About 80% of the poultry farmers researched in Uganda know how to use
medicinal plants to treat poultry diseases, according to research
carried out by Makerere University in central and eastern Uganda.
Professor Bukenya Ziraba from Makerere University Department of Botany
said that there are plenty farmers are in fact using medicinal plant to
treat coughs, diarrhoea, swollen eyes, mites, worms and lice as well as
Newcastle prophylaxis and coccidiosis.
The research was carried out in Mbale, Rakai and Mbarara districts.
Medicinal plant species like Capsicum frutescens (kamulali) and cannabis
sativa (enjaga) were used in all the three districts, while Nicotiana
tobaccum (taaba), Aloe sp (lukaka), Vernonia amygadalina (omubirizi) and
tagets mihuta (kawunyira) species were used in Rakai and Mbarara.

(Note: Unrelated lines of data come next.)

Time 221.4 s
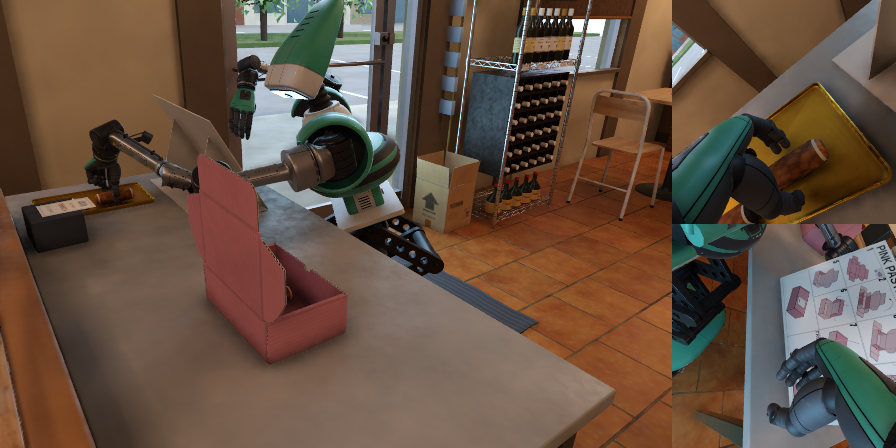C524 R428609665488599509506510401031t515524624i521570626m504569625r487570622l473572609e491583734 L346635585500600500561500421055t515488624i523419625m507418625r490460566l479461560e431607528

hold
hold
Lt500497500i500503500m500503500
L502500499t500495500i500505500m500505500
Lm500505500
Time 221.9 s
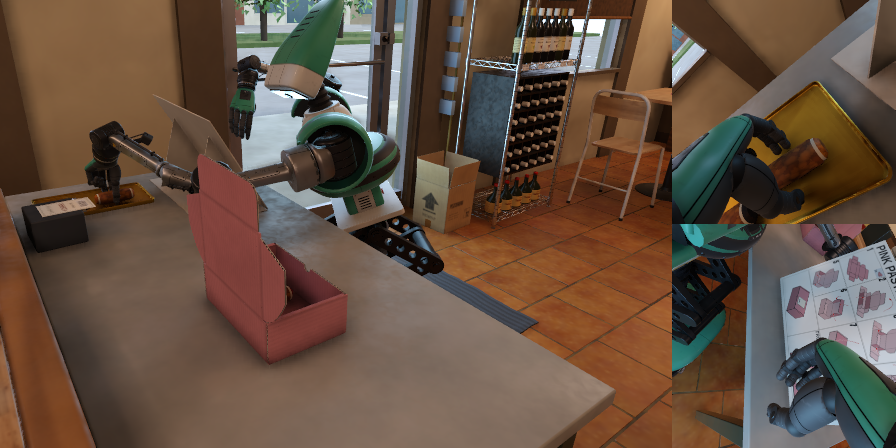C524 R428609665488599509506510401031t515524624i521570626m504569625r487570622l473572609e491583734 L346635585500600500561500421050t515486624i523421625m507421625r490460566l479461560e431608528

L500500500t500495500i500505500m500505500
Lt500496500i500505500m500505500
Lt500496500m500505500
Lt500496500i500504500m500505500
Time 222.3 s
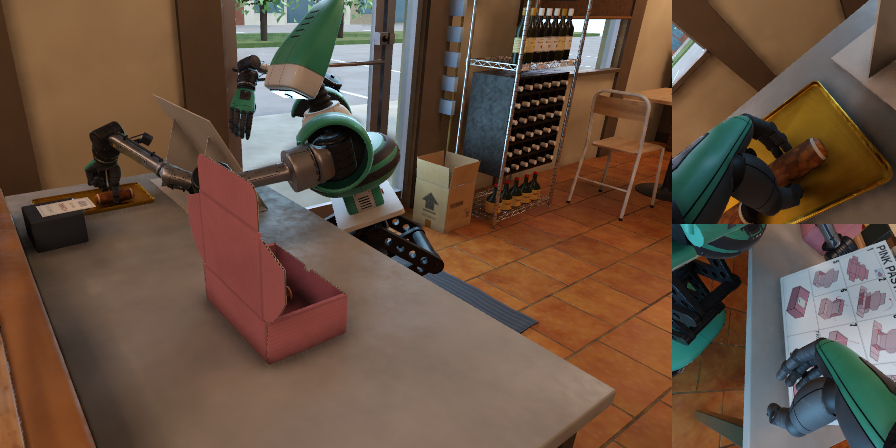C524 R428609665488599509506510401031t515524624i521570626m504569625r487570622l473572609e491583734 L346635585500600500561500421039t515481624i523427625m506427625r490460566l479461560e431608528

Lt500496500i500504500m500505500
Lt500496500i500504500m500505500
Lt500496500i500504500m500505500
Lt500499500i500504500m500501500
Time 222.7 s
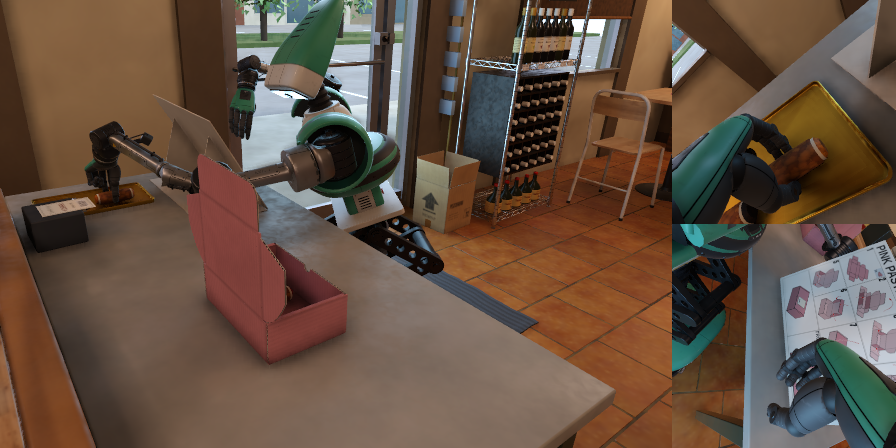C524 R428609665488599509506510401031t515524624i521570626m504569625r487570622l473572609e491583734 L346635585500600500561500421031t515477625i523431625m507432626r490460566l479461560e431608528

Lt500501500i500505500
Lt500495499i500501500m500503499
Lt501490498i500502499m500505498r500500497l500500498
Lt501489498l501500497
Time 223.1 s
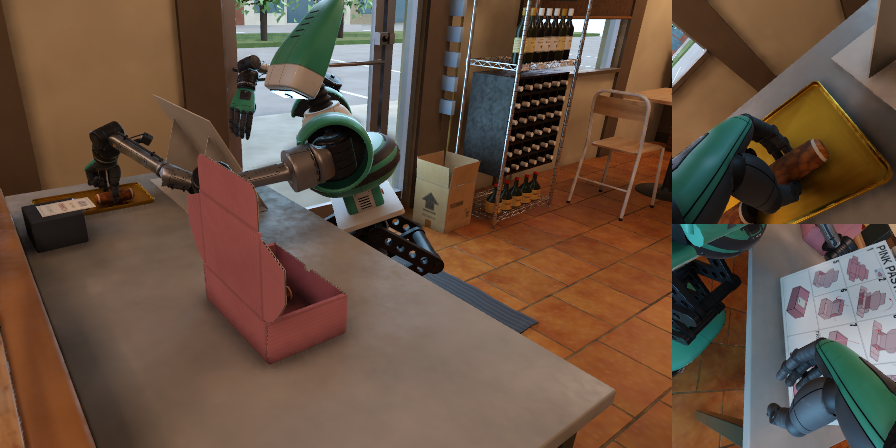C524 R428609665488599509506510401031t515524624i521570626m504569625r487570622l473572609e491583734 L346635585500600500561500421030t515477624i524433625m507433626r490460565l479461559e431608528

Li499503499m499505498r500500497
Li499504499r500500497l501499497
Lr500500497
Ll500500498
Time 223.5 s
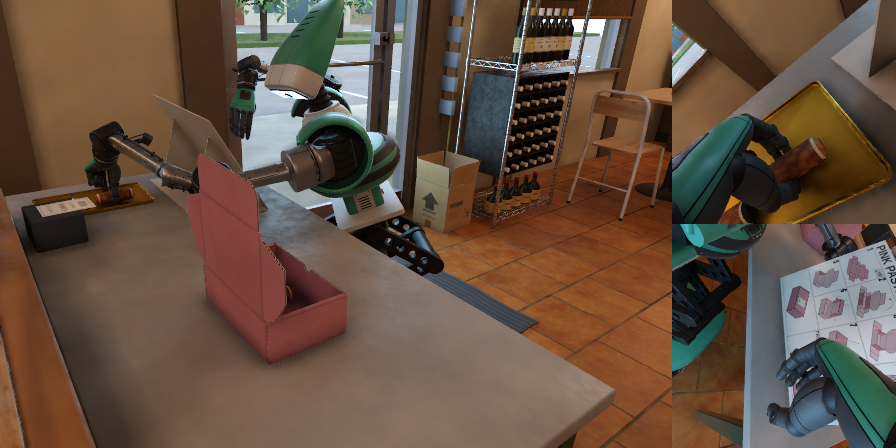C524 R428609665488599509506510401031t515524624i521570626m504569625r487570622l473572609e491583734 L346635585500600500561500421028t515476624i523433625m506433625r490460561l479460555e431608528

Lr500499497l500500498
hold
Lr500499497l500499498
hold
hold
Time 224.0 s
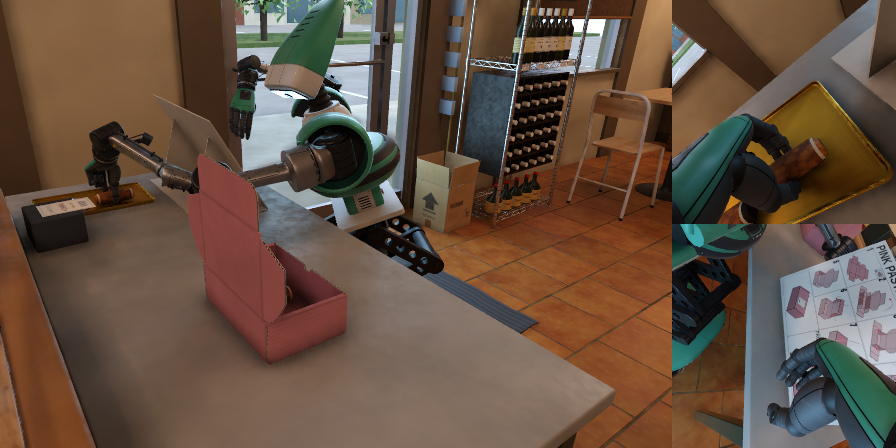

Ziraba says that the most common way of preparing and administering of
the medicine is simply to crush the plant material, add water and
administer the concoction orally.
"Since some of the farmers cannot afford to buy modern poultry drugs,
medicinal plants work as a substitute," he says, adding that using
medicinal plants saves farmers losses due to outbreaks of diseases.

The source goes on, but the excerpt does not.